La dimisión del responsable de Organización de Madrid, Emilio Delgado, por diferencias con la dirección regional, detona una crisis por el control de las responsabilidades en la formación que enfrenta a las corrientes más cercanas a Iglesias con las de Errejón.
La dimisión el pasado lunes del número tres de Podemos Madrid, Emilio Delgado, por diferencias con la dirección regional, ha abierto definitivamente la caja de Pandora de los problemas internos en la formación, que ya venía mostrando fisuras desde hace tiempo.
Además de la división que se ha hecho latente entre varias regiones y la cúpula del partido, la crisis ha alcanzado la cota más alta, enfrentando a los sectores más cercanos a Pablo Iglesias con los más afines a Iñigo Errejón, y su diferente visión sobre el control de las distintas responsabilidades en Podemos.
La dimisión de Delgado fue el detonante de este enfrentamiento ya que, el hasta ahora responsable de Organización de Madrid era muy próximo a Errejón mientras que Luis Alegre, líder regional cuyo presunto descuido de sus funciones –hasta estar “desaparecido”- provocó la dimisión de Delgado, es una de las personas de máxima confianza del líder de Podemos.
Errejón evitaba este martes pronunciarse sobre las supuestas diferencias internas en Madrid, y se limitó a expresar su respeto por las decisiones de los órganos internos del partido, en la rueda de prensa en la que comunicó que la dirección no reclamará su acta de diputado en la Asamblea de Madrid a Delgado, como sí reclamaba la corriente del partido próxima a Iglesias.
También expresó su respeto ante la decisión del miembro del llamado sector crítico de Podemos en Cataluña Albano Dante, quien ha manifestado su intención de reconstruir Podemos en esta comunidad, y recordó que también en este caso la decisión de quién se pone al frente del partido será de los inscritos en la formación.
De esta forma, Errejón evitó pronunciarse sobre posibles disensiones internas y salió al paso también de los "rumores" que apuntaban a diferencias en el partido a cuenta de su posición en el debate de investidura."No hay la menor diferencia", sentenció Errejón al respecto.
Se espera que a la dimisión de Delgado puedan seguir otras en la dirección madrileña con el fin de provocar la salida de Alegre que, no obstante, está dentro de la corriente más fortalecida y tiene más probabilidades de mantener su liderazgo que ser ‘derrocado’.
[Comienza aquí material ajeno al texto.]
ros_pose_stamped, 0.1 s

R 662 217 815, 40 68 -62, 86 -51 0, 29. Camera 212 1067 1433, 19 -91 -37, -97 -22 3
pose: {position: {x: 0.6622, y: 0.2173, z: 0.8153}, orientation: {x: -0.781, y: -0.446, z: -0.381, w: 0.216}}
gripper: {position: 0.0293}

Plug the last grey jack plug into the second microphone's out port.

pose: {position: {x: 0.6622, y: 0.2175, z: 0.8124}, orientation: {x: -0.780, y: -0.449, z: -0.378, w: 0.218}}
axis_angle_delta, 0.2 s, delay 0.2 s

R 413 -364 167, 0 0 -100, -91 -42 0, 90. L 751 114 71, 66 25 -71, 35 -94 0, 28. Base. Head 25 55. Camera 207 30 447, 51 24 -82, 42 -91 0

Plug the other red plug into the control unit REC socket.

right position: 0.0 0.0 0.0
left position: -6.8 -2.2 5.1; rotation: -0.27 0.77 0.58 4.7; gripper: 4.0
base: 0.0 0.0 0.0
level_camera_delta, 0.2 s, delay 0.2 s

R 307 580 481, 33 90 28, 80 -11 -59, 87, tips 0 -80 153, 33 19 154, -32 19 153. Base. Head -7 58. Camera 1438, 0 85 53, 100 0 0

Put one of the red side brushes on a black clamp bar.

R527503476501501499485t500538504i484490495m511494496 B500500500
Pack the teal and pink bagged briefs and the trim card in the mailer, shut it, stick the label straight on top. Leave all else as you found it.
Tras la pugna por el poder regional, tanto en Madrid como en otras zonas, hay otro debate de fondo en el que también están enfrentadas las dos corrientes: la disputa ideológica sobre cómo relacionarse con el Partido Socialista. En un lado están quienes consideran que hay que mantenerse en el ‘no’ a Sánchez salvo conseguir todas las exigencias de Podemos, asegurando así su fortaleza y supervivencia sin ser ‘absorbidos’ por los socialistas. En el otro lado, los que abogan por acelerar el proceso de entrar en el Gobierno aunque no sea bajo el paraguas de haber conseguido imponer todas las cuestiones planteadas por la formación para este fin.